La Délégation générale des élections s’occupe des mises à jour du fichier électoral et de l’audit.

Les contentieux électoraux sont gérés par les Tribunaux de première instance. Pour les contentieux du jour des élections, c’est le Tribunal administratif qui tranche. La Cour constitutionnelle constitue le dernier recours.

Enfin, le Cas du Rwanda a été  présenté par Dr Frank Habineza, Président du « Democratic Green Party of Rwanda ». Compte tenu de son passé tragique (génocide de 1994), le RWANDA était dirigé par un gouvernement d’union nationale entre 1994 et 2003. A partir de 2003, à la faveur d’une  réforme constitutionnelle, le parti qui gagne l’élection  présidentielle partage 50% des postes au niveau du gouvernement avec les partis ayant des représentants à l’Assemblée nationale.
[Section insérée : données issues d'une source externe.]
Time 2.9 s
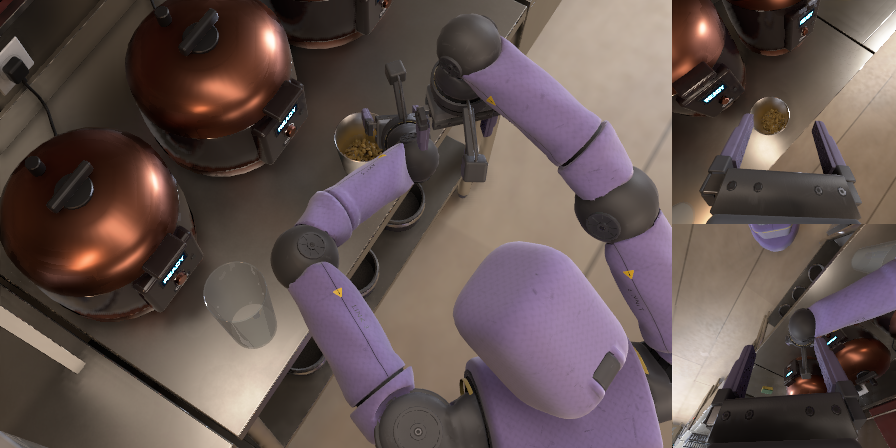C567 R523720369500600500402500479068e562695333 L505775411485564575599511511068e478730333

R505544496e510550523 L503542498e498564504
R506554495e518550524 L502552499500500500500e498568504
Le Sénat est élu au suffrage indirect, tandis que le parlement est mis en place grâce au suffrage universel direct. Le mode de scrutin rwandais en vigueur est le mode de scrutin majoritaire à deux tours pour l’élection présidentielle. Pour le règlement des contentieux électoraux, c’est la Cour suprême qui est compétente.

En marge des travaux, les réseaux des jeunes et des femmes membres de la fédération des partis écologistes et Verts d’Afrique de l’Ouest ont tenu leurs réunions respectives pour faire le bilan de leurs activités et déterminer les futures activités.

Les participants  du Bénin étaient invités en qualité d’observateurs. Ils s’étaient engagés à créer un parti Vert au Bénin et ils ont été encouragés et soutenus par les responsables des deux fédérations, continentale et régionale. 

A la lumière des débats il est clairement ressorti que les écologistes doivent mieux s’approprier les systèmes électoraux en vigueur dans leurs pays respectifs. D’autant plus que les participants ont été très édifiés par rapport aux différents systèmes électoraux en vigueur dans les pays membres de la FéPEV-RAO et au Rwanda. En somme, ils ont pris conscience de ce que la maîtrise des processus électoraux est bénéfique pour les partis écologistes et Verts qui aspirent,  également, à conquérir le pouvoir par la voie des urnes.